Qualitative research is about bringing interpretation and order to voluminous and sometimes chaotic data. Imagine having a thousand-piece jigsaw puzzle dumped out in a pile on the table in front of you and sifting through pieces that sometimes change shape as you hold them, trying to build a coherent picture without knowing what the final picture is supposed to be. There is no finished image on the box to guide your work and you may not know that you have missing pieces. Building theory from data is akin to solving such a puzzle, although you may never be quite sure you have a lasting picture as people change, new innovations and customs appear, and the socio-cultural advances into history. As history advances, theory for how the world works must also advance.

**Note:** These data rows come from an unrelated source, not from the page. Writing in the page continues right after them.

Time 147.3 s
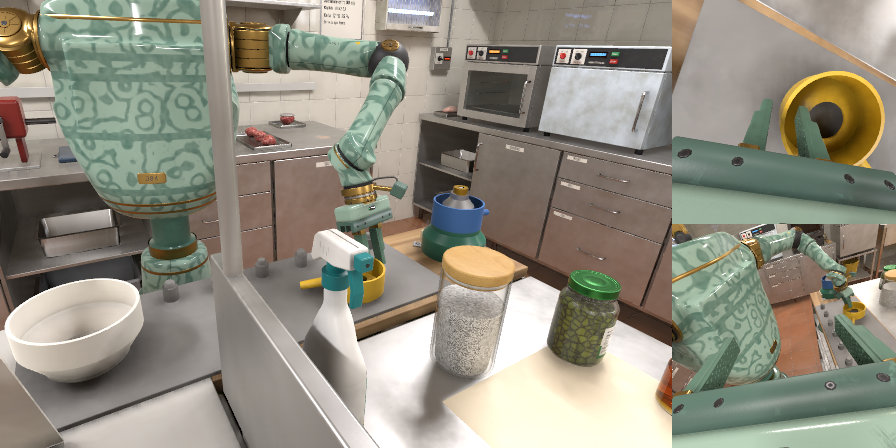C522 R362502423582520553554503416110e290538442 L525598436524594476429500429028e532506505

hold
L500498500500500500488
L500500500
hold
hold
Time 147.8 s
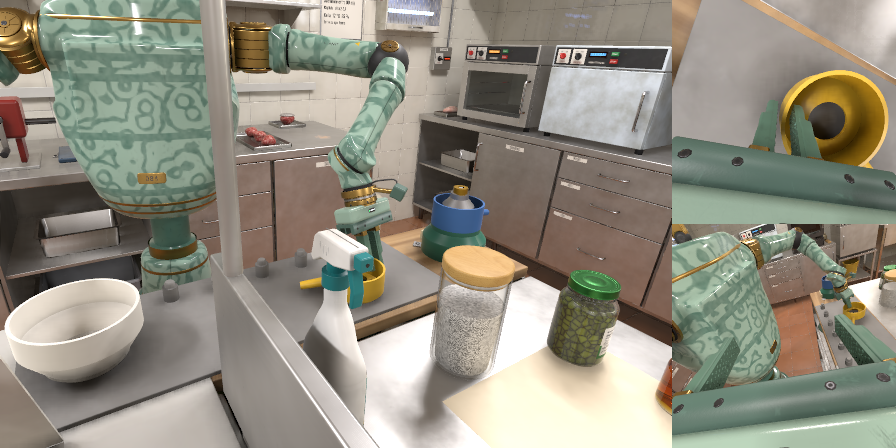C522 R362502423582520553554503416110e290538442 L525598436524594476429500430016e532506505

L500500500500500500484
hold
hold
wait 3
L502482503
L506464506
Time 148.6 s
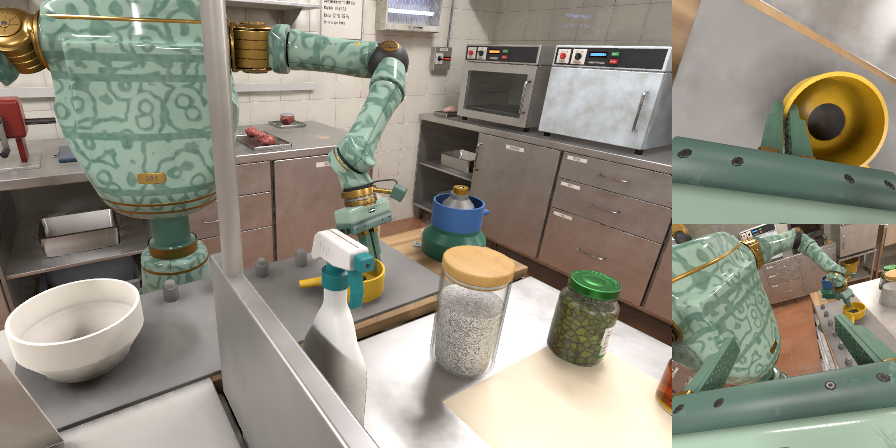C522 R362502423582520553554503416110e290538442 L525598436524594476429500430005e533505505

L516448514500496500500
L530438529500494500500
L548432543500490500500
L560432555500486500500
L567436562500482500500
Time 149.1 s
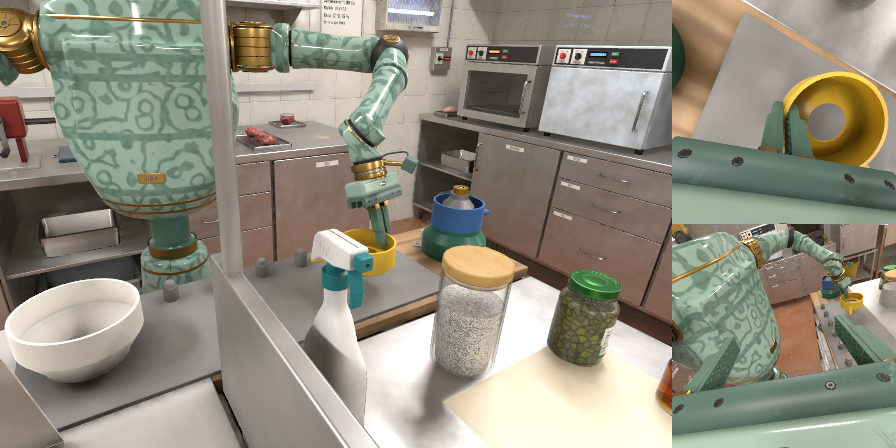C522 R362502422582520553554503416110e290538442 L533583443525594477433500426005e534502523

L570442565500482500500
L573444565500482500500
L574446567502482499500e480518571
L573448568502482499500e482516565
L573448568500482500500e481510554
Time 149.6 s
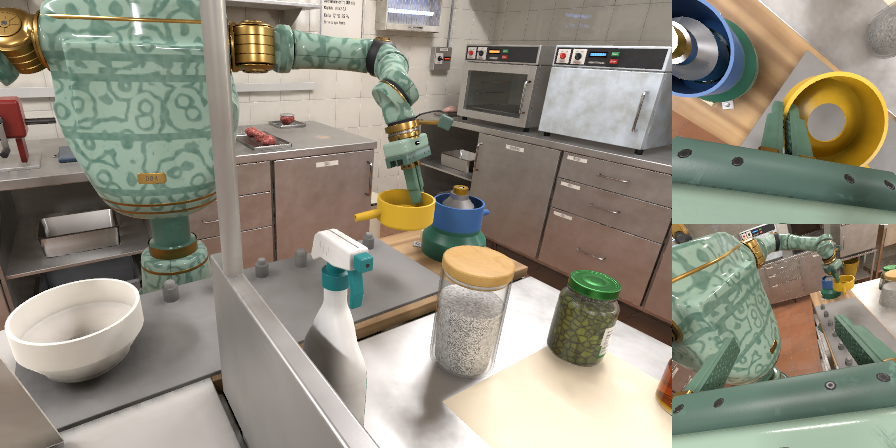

Building theory is an important part of research (Lynham, 2002; Reio, 2009; Storberg-Walker, 2007; Torraco, 2004) because it builds understanding and provides practitioners some level of explanation for phenomena they encounter. Indeed, Lynham (2002) noted that some see theory as disconnected from practice, but the point of good theory is to explain how things work and how we can improve actions. One highly influential method of theory building is Grounded Theory (GT), which is the subject of this article. Substantive concepts – those that are part of a given professional context – are highly bound to the practical context and are, thus, very relevant to practice, although formal concepts that apply to multiple substantive areas may also be found with protracted analyses (Seidel & Urquhart, 2013). Formal concepts may become generalizable in a GT study (Egan, 2002), although substantive theory is the primary outcome. Substantive theory has a specificity that is usable in everyday practice, such as studying “the coping mechanisms of returning adult students or a particular reading program that “works” with low income children, or dealing with grief in the aftermath of a natural disaster” (Merriam, 2009, p. 30).

GT was introduced as a methodological approach in 1967 (Glaser & Strauss, 1967, 1999) through which social science researchers could generate theory “grounded” in data rather than using the “logico-deductive method of theorizing” (p. 5) that was pervasive at the time. Glaser and Strauss (1967, 1999) called the latter form a sometimes fantastical approach to theorizing, whereas GT is rarely refuted by new data because of its grounding, although it is expected that grounded theory may be altered and reformulated over time. Charmaz (2011) indicated that GT started with Objectivist, Positivist roots, which presume a singular reality, but later developed Constructivist orientation to incorporate reflexivity and relativity, as well as situating knowledge in time, location, and context. Merriam (2009) considers GT falling squarely in the Interpretivist-Constructivist camp because the purpose is to describe and understand. Crotty (1998), however, stated that GT emerged from Symbolic Interactionism as a type of ethnographic inquiry that builds theory through a sequence of intentional steps that he connected to Constructionist epistemology. Grounded theory studies can be quantitative as well as qualitative (Glaser, 1993), which may suggest different epistemologies could be at play; however, qualitative GT is the focus of this article. Glaser and Holton (2005) went as far as to say that epistemological discussion not only may not be useful for using GT methods, but may hinder the development of categories and cause premature closure of analysis.